Urban sprawl. Disappearing wetlands. Historic preservation. Eminent domain. These and related land-use issues have put private-property rights on the public agenda in a contentious, visible way. In this provocative book, legal scholar and conservationist Eric T. Freyfogle presents the private-property debate in a surprising new light while suggesting how we can both respect private property and achieve communal goals.
Freyfogle's argument culminates in an intriguing Landowner Bill of Rightsfar different from property-rights measures now being discussed.

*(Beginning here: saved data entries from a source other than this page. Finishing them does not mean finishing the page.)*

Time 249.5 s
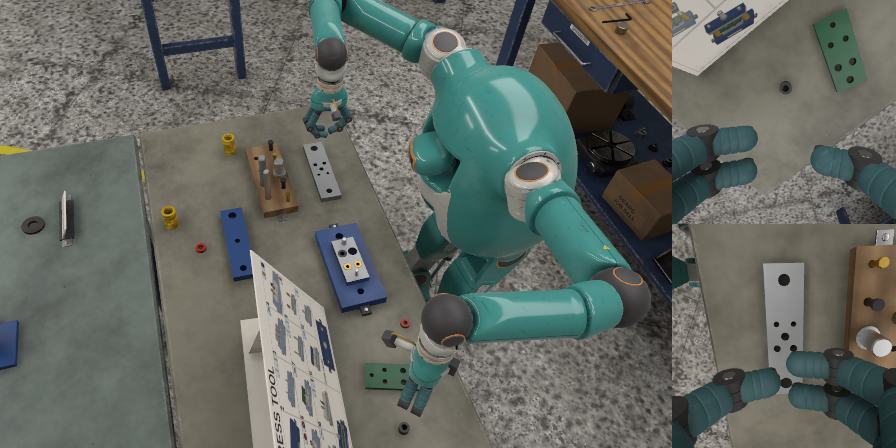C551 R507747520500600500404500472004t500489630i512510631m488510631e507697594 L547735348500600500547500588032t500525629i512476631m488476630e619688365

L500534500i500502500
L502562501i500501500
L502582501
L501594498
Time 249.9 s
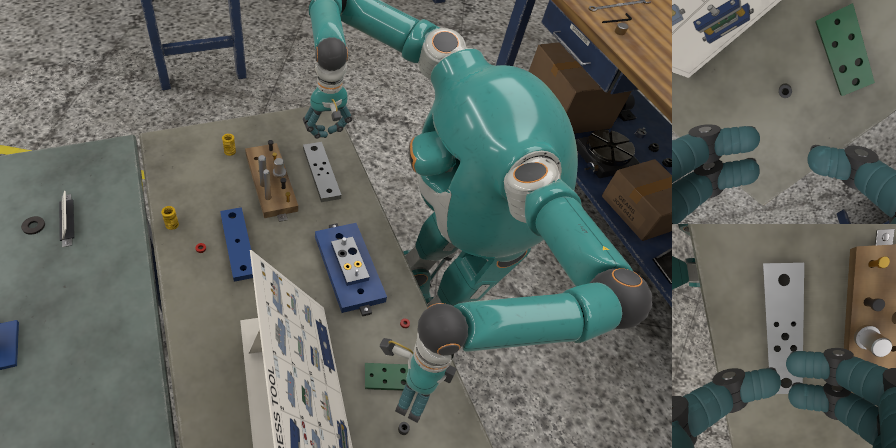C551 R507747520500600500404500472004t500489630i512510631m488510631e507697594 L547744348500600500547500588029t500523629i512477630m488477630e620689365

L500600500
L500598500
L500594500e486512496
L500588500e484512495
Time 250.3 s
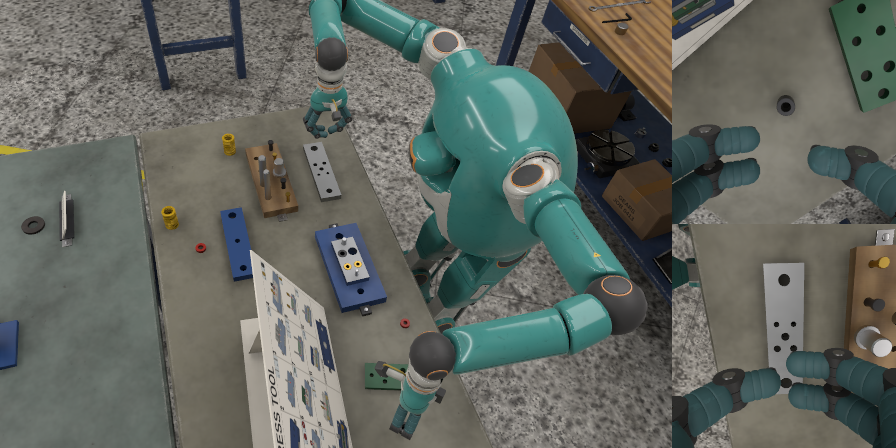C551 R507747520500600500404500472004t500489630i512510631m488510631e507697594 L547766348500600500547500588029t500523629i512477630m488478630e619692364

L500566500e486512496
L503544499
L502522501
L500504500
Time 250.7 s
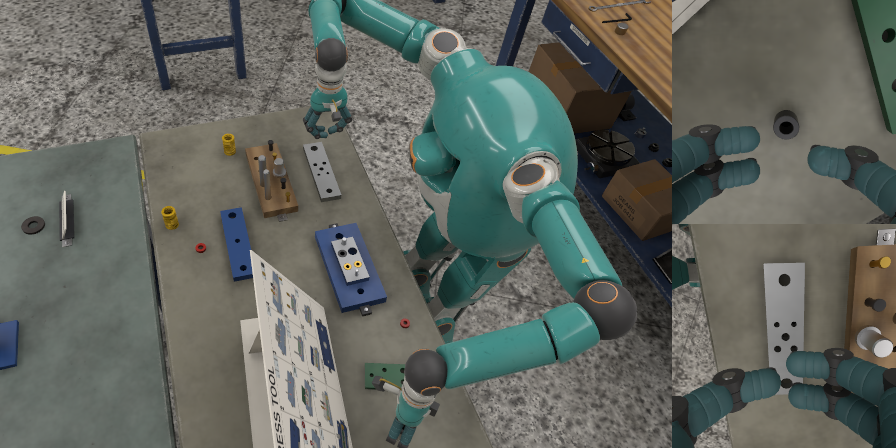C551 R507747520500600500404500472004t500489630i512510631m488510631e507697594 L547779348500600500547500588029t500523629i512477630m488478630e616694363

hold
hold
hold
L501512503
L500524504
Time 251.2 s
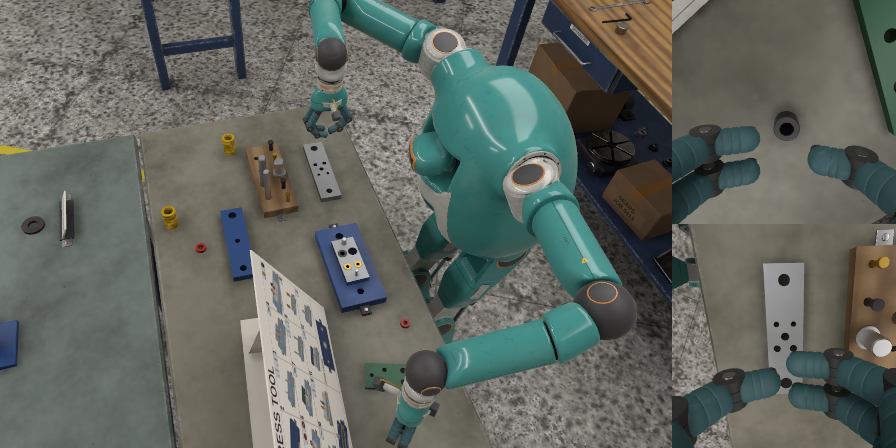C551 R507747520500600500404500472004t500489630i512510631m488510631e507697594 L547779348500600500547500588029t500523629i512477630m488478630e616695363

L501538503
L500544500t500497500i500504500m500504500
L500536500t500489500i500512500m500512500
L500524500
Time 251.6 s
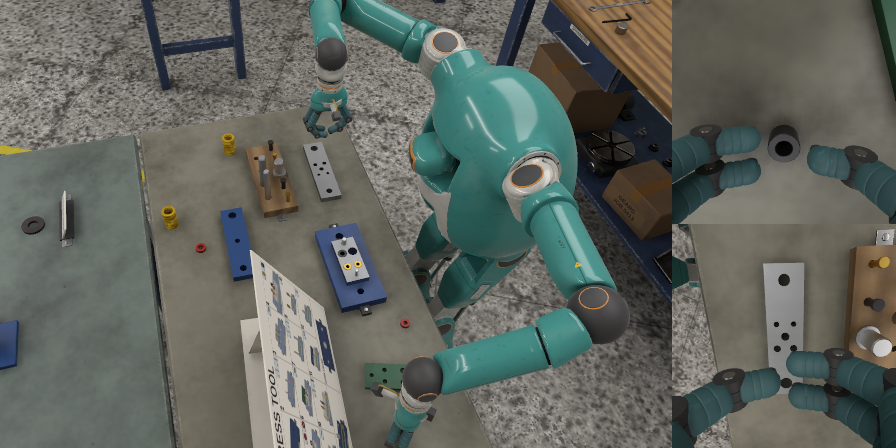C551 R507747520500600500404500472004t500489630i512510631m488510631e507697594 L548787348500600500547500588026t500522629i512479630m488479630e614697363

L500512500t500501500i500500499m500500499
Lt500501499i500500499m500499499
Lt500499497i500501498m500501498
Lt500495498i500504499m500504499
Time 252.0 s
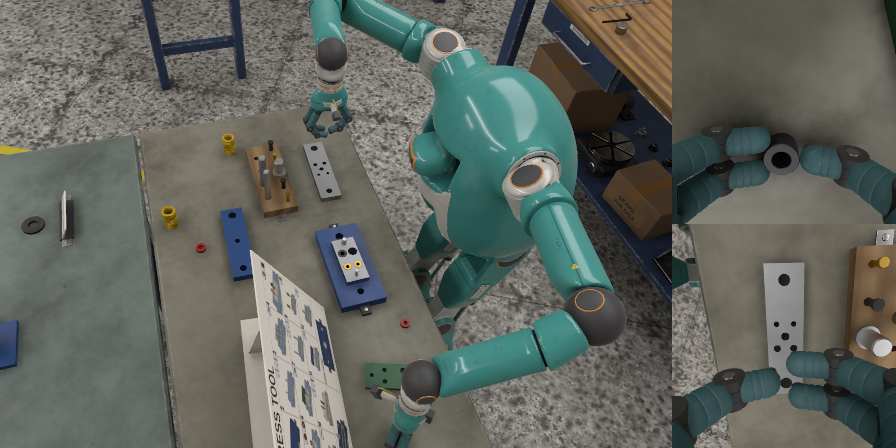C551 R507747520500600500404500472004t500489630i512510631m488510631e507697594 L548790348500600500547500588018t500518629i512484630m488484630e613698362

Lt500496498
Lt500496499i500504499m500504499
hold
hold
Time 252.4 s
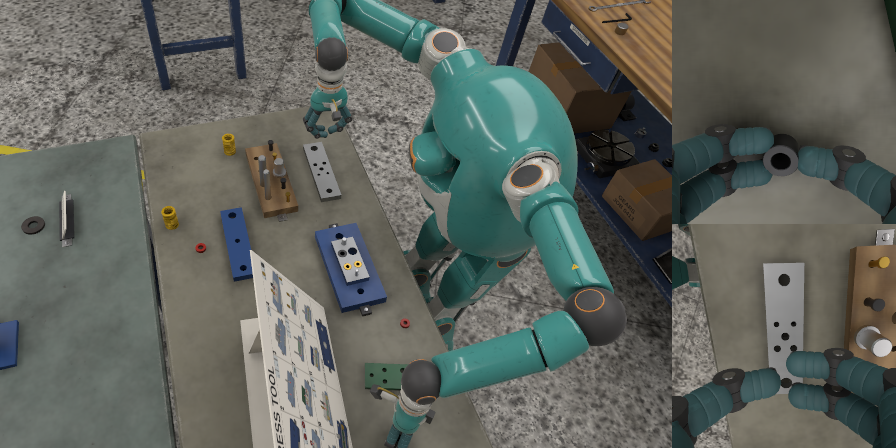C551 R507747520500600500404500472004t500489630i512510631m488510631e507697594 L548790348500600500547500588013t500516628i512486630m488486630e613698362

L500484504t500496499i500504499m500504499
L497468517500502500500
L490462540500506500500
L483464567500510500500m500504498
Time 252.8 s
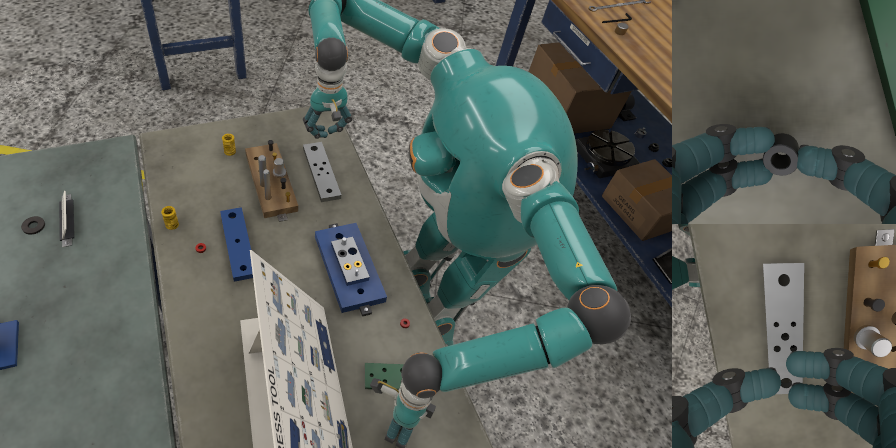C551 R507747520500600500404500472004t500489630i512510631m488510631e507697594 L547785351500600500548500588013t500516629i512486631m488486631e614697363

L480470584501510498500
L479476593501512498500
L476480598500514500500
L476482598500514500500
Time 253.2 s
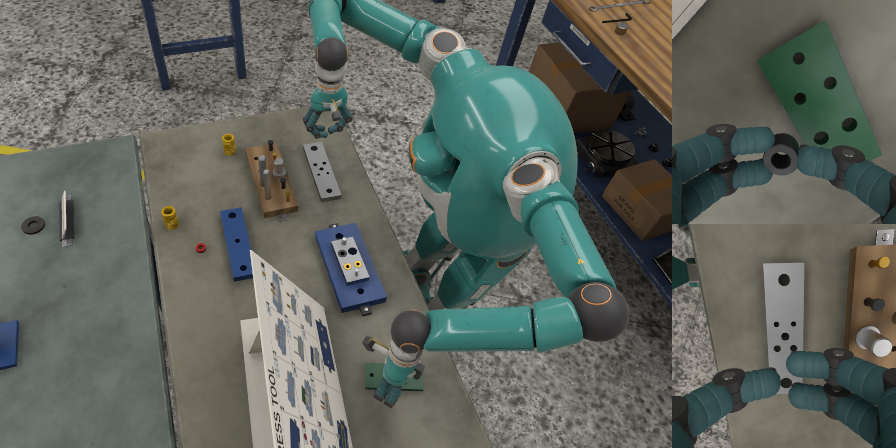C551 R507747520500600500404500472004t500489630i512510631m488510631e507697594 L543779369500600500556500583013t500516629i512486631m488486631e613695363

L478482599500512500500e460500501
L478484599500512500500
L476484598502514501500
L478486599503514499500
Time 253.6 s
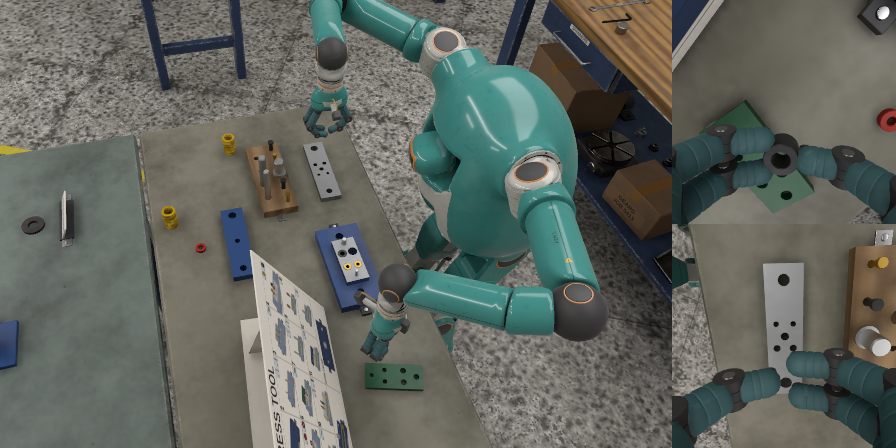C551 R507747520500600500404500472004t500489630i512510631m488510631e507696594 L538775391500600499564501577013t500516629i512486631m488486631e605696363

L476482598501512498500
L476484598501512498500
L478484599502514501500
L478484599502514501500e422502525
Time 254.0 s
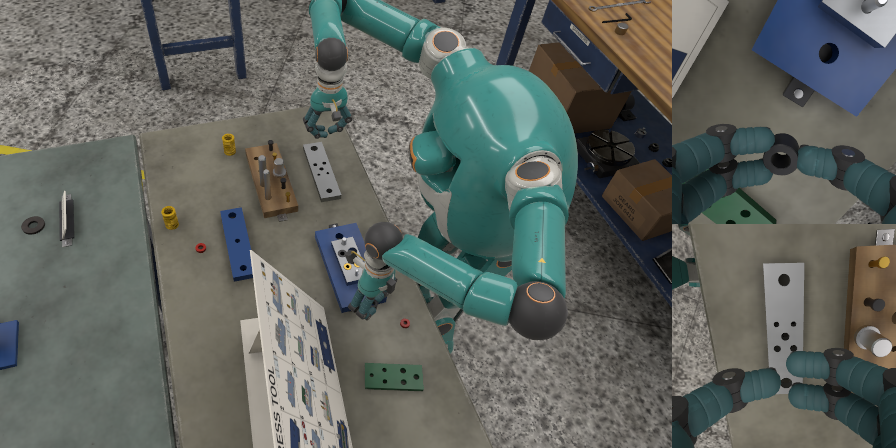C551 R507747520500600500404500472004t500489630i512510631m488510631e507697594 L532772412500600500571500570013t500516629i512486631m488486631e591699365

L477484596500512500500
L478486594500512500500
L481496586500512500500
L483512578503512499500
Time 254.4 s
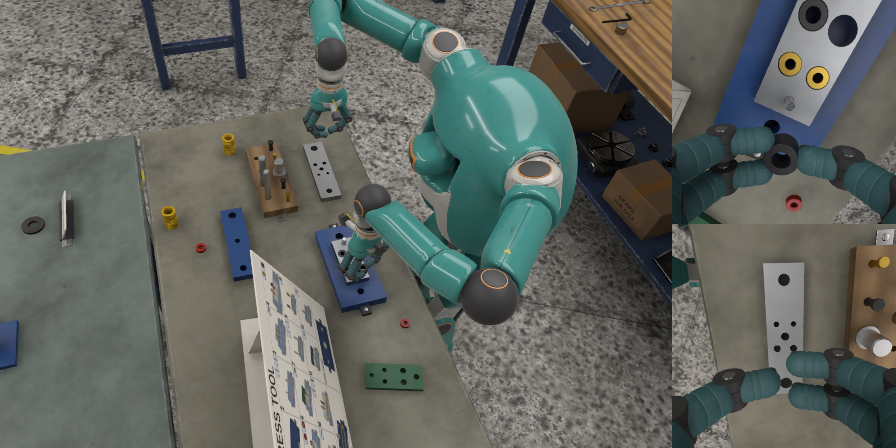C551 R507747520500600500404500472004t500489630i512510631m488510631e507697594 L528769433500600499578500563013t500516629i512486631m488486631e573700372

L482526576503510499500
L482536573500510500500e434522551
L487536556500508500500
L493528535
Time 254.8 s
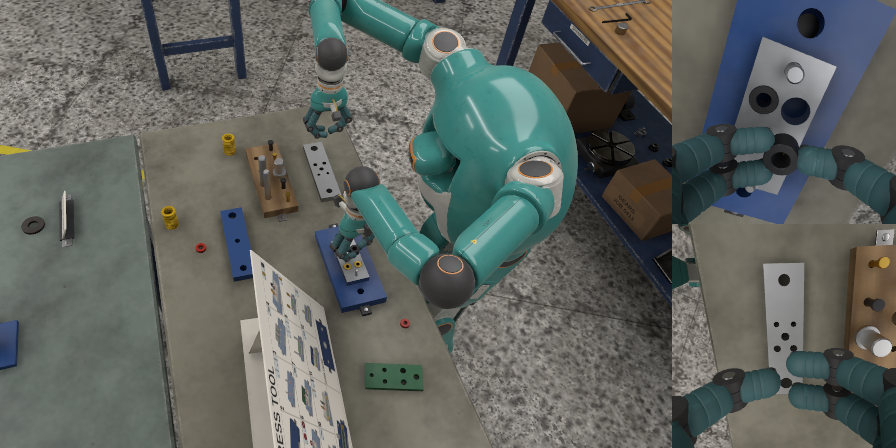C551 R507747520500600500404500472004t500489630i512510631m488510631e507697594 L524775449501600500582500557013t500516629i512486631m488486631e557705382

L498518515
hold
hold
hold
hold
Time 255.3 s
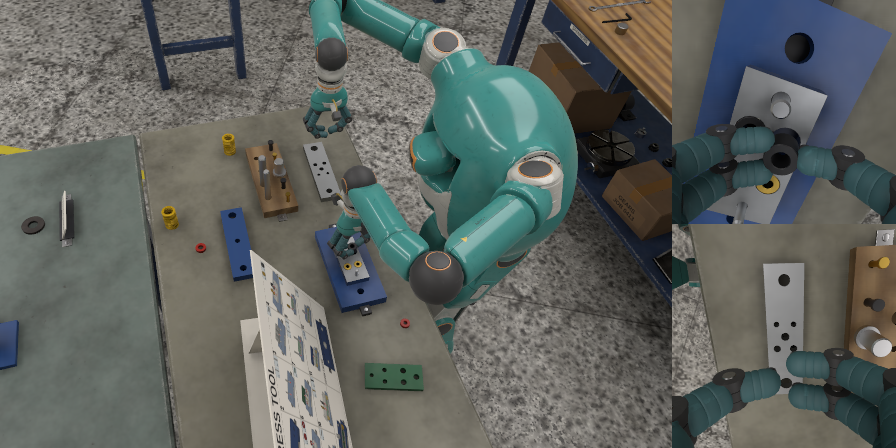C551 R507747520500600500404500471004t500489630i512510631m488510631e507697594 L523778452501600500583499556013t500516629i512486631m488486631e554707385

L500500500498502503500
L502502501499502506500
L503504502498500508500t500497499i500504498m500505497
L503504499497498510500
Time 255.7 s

Eric T. Freyfogle has written widely on the many links between people and land, and on the need for a more land-sensitive culture, including the recent books Agrarianism and the Good Society and Why Conservation Is Failing and How It Can Regain Ground. His nonlegal writings have appeared in various publications, from Conservation Biology, Wild Earth, and Orion to Dissent and The New York Times. Freyfogle has appeared widely as a speaker, not just at academic gatherings, but at land-related conferences sponsored by major federal agencies, major national conservation organizations, and such professional organizations as the Society of American Foresters, the George Wright Society, and the Natural Areas Association. In January 2004 he was appointed editor of the Leopold Conservation Papers Project, an effort to edit and publish in thematic volumes the conservation writings of Aldo Leopold. He teaches at the University of Illinois College of Law at Urbana-Champaign.